"Oh, no," said Patrick, "I don't suppose you have. I expect you know lots of things that good classical scholars are utterly ignorant of. You can read and play music at sight, I'm sure?"
Ben admitted it.
"I knew you could. I call that the most miraculous thing in the world—putting one's fingers down on the notes accurately without any practice whatever. I'm sure Porson couldn't do that, even if he did drink ink. Jack can do it too, confound him! It's the one accomplishment I have always longed for, and I could never even whistle. But the 'Sortes Virgilianæ'—that was a game of chance and an appeal for guidance—every copy of Virgil an oracle, you know. It was like this. You were in a hole. Very well, you opened your Virgil at random and you took the first words that caught your eye as an inspired message. But nowadays people don't confine themselves to Virgil: they take any book. Let's try it. What is your perplexity at the moment?"
"Well," said Ben, "I suppose it would have something to do with getting clients, being able to be of any use to them when I did get them, and being able to pay you your rent."

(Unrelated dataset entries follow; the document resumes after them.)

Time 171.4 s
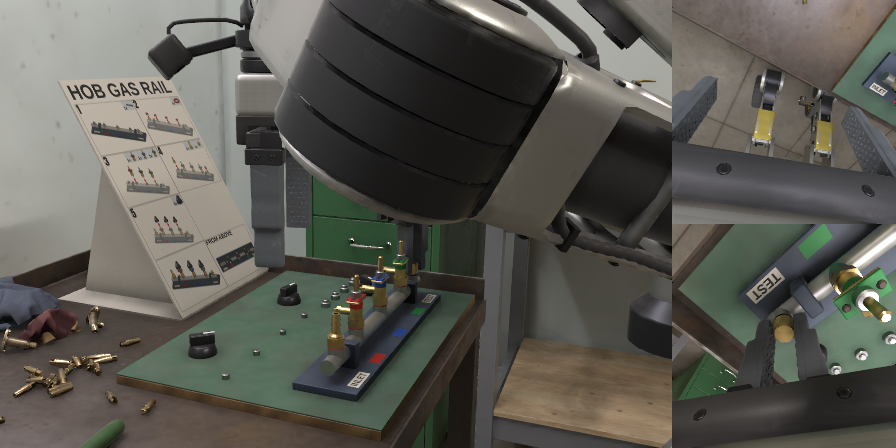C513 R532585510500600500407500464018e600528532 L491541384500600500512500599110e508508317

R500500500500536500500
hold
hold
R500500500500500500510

"We'll try," said Patrick, taking a book at random from the shelf behind him, without turning round, and opening it. He looked at the page and laughed. "There you are," he said, pointing to the passage.
The book was "The Rubáiyát of Omar Khayyám" and the page was that on which was the quatrain containing the line:—
So take the cash and let the credit go.
"But there isn't any cash to take," said Ben.
"No," said Patrick, "but how does it go on?